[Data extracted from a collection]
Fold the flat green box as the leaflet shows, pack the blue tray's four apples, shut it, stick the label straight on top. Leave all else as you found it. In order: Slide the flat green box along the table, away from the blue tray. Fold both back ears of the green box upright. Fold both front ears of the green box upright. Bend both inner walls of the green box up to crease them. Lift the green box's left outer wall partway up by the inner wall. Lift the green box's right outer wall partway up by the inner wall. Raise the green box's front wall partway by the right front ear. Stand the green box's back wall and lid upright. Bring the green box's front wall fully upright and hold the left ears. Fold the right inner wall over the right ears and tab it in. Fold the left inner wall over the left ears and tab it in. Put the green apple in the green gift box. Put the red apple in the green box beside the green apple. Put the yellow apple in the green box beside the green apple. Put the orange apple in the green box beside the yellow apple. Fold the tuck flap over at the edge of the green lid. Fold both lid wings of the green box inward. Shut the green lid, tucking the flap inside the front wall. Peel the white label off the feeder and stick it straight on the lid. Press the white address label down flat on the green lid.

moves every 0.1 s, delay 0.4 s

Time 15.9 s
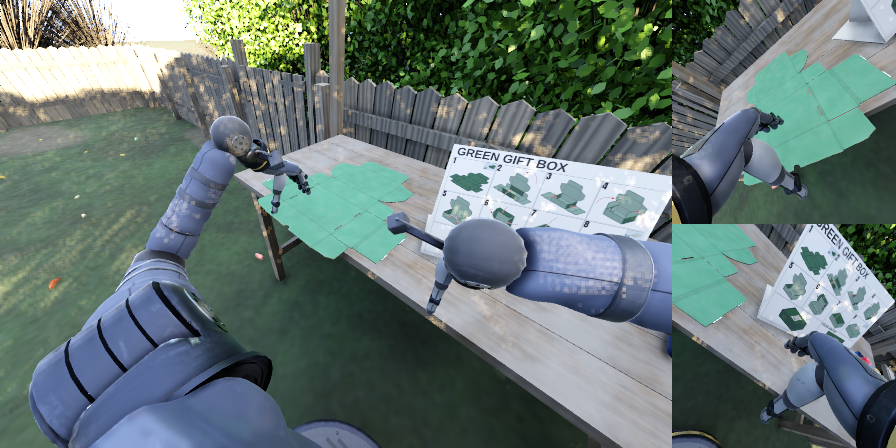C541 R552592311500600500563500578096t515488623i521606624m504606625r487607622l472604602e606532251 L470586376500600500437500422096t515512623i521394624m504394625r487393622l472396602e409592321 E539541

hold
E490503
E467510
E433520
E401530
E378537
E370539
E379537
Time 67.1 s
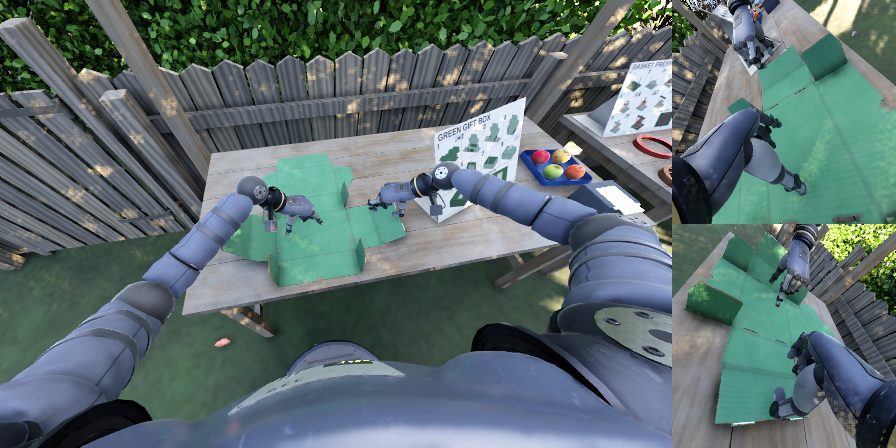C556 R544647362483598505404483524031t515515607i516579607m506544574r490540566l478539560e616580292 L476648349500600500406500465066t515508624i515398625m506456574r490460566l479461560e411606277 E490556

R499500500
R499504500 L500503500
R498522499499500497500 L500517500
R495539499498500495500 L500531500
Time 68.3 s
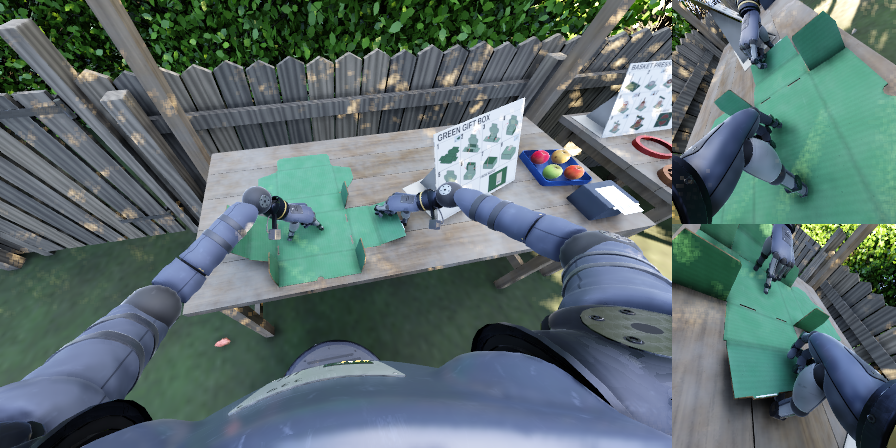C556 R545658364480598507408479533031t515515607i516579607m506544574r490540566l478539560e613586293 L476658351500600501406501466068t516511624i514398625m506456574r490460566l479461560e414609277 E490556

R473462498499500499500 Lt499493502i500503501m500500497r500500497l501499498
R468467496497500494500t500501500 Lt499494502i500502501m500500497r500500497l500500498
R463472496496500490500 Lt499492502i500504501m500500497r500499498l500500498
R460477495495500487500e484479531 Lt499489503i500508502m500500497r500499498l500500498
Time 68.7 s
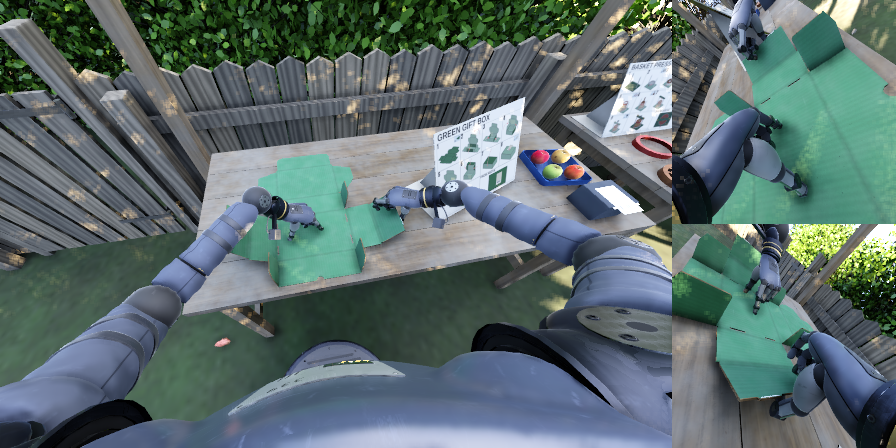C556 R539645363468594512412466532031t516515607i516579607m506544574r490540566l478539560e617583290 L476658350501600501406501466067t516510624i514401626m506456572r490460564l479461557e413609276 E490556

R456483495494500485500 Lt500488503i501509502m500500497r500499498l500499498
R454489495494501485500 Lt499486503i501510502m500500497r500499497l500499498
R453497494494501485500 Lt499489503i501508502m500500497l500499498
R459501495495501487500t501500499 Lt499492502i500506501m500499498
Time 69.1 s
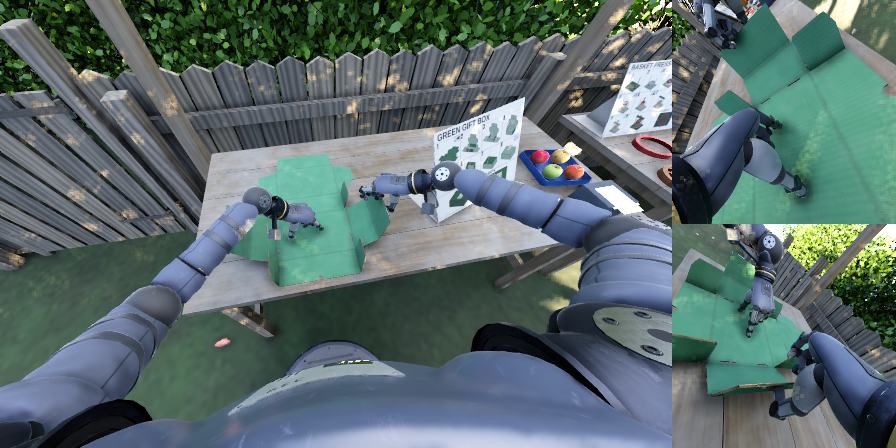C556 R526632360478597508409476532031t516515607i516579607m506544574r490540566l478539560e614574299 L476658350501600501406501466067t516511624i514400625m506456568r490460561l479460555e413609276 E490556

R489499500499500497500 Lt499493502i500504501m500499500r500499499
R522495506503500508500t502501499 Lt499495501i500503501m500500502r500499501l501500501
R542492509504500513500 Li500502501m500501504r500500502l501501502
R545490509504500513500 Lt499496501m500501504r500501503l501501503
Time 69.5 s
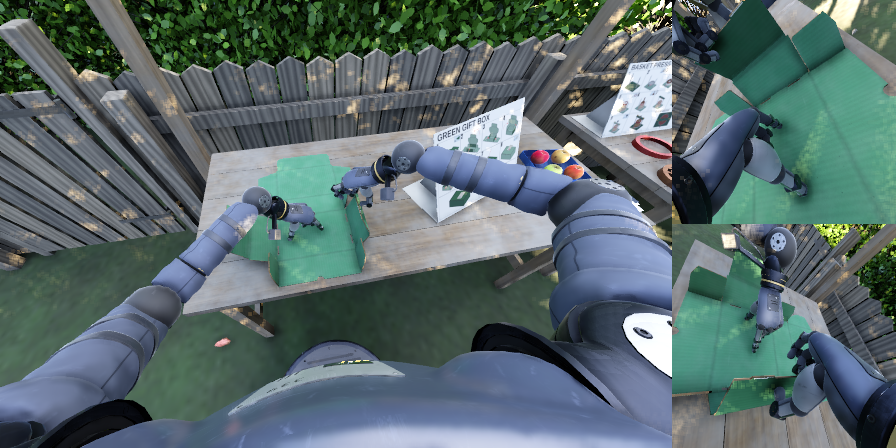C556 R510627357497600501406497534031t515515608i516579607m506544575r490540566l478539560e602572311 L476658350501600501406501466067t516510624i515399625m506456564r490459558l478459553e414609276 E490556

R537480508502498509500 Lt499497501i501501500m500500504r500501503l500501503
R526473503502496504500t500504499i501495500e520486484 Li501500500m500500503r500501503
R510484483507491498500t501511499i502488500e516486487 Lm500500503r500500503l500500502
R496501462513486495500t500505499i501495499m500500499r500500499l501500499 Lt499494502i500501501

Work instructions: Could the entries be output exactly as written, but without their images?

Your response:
Fold the flat green box as the leaflet shows, pack the blue tray's four apples, shut it, stick the label straight on top. Leave all else as you found it. In order: Slide the flat green box along the table, away from the blue tray. Fold both back ears of the green box upright. Fold both front ears of the green box upright. Bend both inner walls of the green box up to crease them. Lift the green box's left outer wall partway up by the inner wall. Lift the green box's right outer wall partway up by the inner wall. Raise the green box's front wall partway by the right front ear. Stand the green box's back wall and lid upright. Bring the green box's front wall fully upright and hold the left ears. Fold the right inner wall over the right ears and tab it in. Fold the left inner wall over the left ears and tab it in. Put the green apple in the green gift box. Put the red apple in the green box beside the green apple. Put the yellow apple in the green box beside the green apple. Put the orange apple in the green box beside the yellow apple. Fold the tuck flap over at the edge of the green lid. Fold both lid wings of the green box inward. Shut the green lid, tucking the flap inside the front wall. Peel the white label off the feeder and stick it straight on the lid. Press the white address label down flat on the green lid.

moves every 0.1 s, delay 0.4 s

Time 15.9 s
C541 R552592311500600500563500578096t515488623i521606624m504606625r487607622l472604602e606532251 L470586376500600500437500422096t515512623i521394624m504394625r487393622l472396602e409592321 E539541

hold
E490503
E467510
E433520
E401530
E378537
E370539
E379537
Time 67.1 s
C556 R544647362483598505404483524031t515515607i516579607m506544574r490540566l478539560e616580292 L476648349500600500406500465066t515508624i515398625m506456574r490460566l479461560e411606277 E490556

R499500500
R499504500 L500503500
R498522499499500497500 L500517500
R495539499498500495500 L500531500
Time 68.3 s
C556 R545658364480598507408479533031t515515607i516579607m506544574r490540566l478539560e613586293 L476658351500600501406501466068t516511624i514398625m506456574r490460566l479461560e414609277 E490556

R473462498499500499500 Lt499493502i500503501m500500497r500500497l501499498
R468467496497500494500t500501500 Lt499494502i500502501m500500497r500500497l500500498
R463472496496500490500 Lt499492502i500504501m500500497r500499498l500500498
R460477495495500487500e484479531 Lt499489503i500508502m500500497r500499498l500500498
Time 68.7 s
C556 R539645363468594512412466532031t516515607i516579607m506544574r490540566l478539560e617583290 L476658350501600501406501466067t516510624i514401626m506456572r490460564l479461557e413609276 E490556

R456483495494500485500 Lt500488503i501509502m500500497r500499498l500499498
R454489495494501485500 Lt499486503i501510502m500500497r500499497l500499498
R453497494494501485500 Lt499489503i501508502m500500497l500499498
R459501495495501487500t501500499 Lt499492502i500506501m500499498
Time 69.1 s
C556 R526632360478597508409476532031t516515607i516579607m506544574r490540566l478539560e614574299 L476658350501600501406501466067t516511624i514400625m506456568r490460561l479460555e413609276 E490556

R489499500499500497500 Lt499493502i500504501m500499500r500499499
R522495506503500508500t502501499 Lt499495501i500503501m500500502r500499501l501500501
R542492509504500513500 Li500502501m500501504r500500502l501501502
R545490509504500513500 Lt499496501m500501504r500501503l501501503
Time 69.5 s
C556 R510627357497600501406497534031t515515608i516579607m506544575r490540566l478539560e602572311 L476658350501600501406501466067t516510624i515399625m506456564r490459558l478459553e414609276 E490556

R537480508502498509500 Lt499497501i501501500m500500504r500501503l500501503
R526473503502496504500t500504499i501495500e520486484 Li501500500m500500503r500501503
R510484483507491498500t501511499i502488500e516486487 Lm500500503r500500503l500500502
R496501462513486495500t500505499i501495499m500500499r500500499l501500499 Lt499494502i500501501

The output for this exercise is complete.